The Labour Court considered three important definitions in AMCU's constitution regarding members and office bearers, as follows:

  • a "member in good standing" is "an employee who is paying his/her stop order subscription deductions in favour of AMCU on a monthly basis and those office bearers who are currently in the organisation”;
  • an office bearer is “an elected member of the branch, region, national and central executive committee”; and
  • the President is “a member elected in accordance with the constitution and hold[s] office as an office bearer".

AMCU distinguished between "sector members" being employees employed in relevant sectors within the trade union's registered scope and "honorary and associate members". The latter membership class cannot exercise a casting vote.

It was argued that for one to be an office-bearer, one must be a member too. The applicant contended, and the Labour Court agreed, that AMCU's constitution indicates that honorary members shall not be eligible to be elected to the role of president because that requires the president to have the casting vote to perform in accordance with the constitution.

Conditions for losing membership

Having considered the qualifications and classifications for eligible membership of AMCU, the Labour Court turned to the question of which circumstances could result in members losing their membership. A member would lose their membership 14 weeks after becoming unemployed in the relevant sectors recognised within AMCU's constitution. However, membership would continue in circumstances where the dismissed member was eligible for honorary membership, and was re-employed in the relevant sectors, or if AMCU was in the process of disputing the member's dismissal.

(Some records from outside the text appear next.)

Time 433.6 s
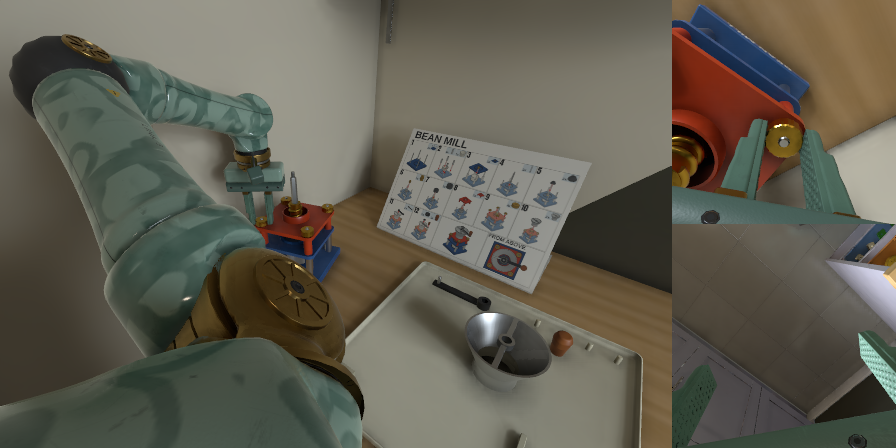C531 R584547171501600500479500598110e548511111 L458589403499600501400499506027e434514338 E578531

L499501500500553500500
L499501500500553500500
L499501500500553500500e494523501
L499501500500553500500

It was common cause that the president of AMCU was retrenched in the course of 2013 and did not dispute the termination of his employment. As such, he was not an employee at the time that he was re-elected as president, instead he served AMCU on a full-time basis. AMCU's president ceased to be a sector member of AMCU 14 weeks after his employment had been terminated in 2013. It was argued that it was AMCU's policy to allow an office bearer to complete their term of office even if dismissed by their employer and ceased to be an employee in one of the relevant sectors, and if they were to continue in that position, such member would also qualify for re-election to that position as well.

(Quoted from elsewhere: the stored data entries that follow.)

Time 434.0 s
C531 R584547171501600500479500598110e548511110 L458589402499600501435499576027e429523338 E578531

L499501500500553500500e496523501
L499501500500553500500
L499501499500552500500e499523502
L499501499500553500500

The Labour Court remarked that it would recognise AMCU's policies only to the extent that the alleged policy was not contrary to what was set out in its constitution. This notwithstanding, the court was not presented with evidence to demonstrate that such a policy existed. On the contrary, the facts demonstrated that AMCU had adhered to the dictates of its constitution in previous similar circumstances by striping an office bearer of his status following the termination of his employment where the dismissal had not been challenged. There was official correspondence in that instance which indicated that a member in good standing was defined as a member who was not only up to date with their subscriptions, but who was also an employee.

The Labour Court could not find any clause in the constitution that permitted an official to be eligible for re-election even after being dismissed by the employer where the dismissal had not been challenged. Based on the above, the Labour Court concluded that the re-election of Mathunjwa in September 2019 was unlawful and had to be set aside.

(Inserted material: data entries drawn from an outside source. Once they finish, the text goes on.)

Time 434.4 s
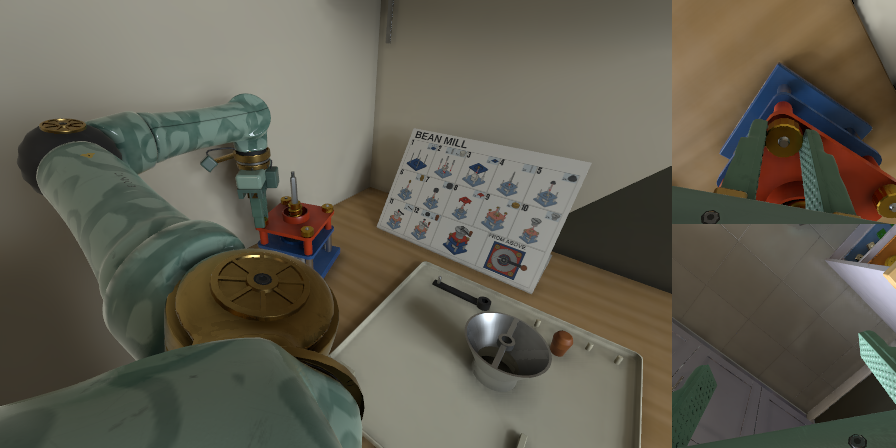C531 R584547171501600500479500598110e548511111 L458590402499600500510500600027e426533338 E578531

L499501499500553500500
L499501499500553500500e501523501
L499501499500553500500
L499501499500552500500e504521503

Weighing the retrospective effect

The Labour Court's final task lay in determining whether such a finding may be given retrospective effect as sought by the applicant. This enquiry required the court to balance the interests of justice, the interests of the individual, and the weight of administrative justice in that the undoing of countless transactions and decisions would have a devastating and unintended negative impact on the continued business and operation of such organisation. Ultimately, because the applicant's dispute only arose following his own removal from office and not when AMCU's president was re-elected, the court found that the interests of justice would be best served through a prospective order.

The matter remains unsettled however, as AMCU's leadership has lodged an application for leave to appeal the decision, thereby suspending the effect of the order that was granted.